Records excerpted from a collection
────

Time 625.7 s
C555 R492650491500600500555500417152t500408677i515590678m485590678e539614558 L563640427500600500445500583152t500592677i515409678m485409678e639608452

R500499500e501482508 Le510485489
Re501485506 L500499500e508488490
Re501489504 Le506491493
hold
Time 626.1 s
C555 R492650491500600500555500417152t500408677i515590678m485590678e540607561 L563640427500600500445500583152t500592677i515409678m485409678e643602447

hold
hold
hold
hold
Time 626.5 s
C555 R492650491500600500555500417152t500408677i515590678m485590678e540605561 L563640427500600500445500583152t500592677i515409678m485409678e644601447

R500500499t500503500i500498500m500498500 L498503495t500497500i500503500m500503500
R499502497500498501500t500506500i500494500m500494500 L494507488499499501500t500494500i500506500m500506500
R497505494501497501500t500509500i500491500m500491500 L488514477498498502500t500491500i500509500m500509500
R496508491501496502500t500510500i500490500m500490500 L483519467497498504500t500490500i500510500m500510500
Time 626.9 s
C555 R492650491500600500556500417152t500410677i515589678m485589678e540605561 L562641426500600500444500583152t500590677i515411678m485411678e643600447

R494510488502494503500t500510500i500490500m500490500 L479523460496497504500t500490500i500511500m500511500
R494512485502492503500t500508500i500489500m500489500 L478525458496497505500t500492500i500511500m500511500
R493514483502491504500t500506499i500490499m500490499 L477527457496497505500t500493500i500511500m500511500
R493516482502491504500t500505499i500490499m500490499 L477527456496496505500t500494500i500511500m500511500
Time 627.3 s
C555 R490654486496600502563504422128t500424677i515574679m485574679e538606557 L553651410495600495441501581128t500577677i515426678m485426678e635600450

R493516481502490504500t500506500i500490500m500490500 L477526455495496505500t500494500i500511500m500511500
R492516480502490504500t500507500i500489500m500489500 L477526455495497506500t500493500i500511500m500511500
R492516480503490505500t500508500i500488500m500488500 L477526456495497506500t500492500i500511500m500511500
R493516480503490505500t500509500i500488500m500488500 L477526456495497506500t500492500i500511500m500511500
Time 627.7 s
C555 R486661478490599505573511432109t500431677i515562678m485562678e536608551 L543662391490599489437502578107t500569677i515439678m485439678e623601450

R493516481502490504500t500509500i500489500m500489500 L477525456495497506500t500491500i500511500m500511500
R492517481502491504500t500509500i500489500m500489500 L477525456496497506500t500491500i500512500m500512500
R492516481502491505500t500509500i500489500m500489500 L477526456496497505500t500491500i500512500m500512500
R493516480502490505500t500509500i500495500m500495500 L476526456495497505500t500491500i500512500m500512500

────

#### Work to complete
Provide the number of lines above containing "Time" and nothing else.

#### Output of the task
6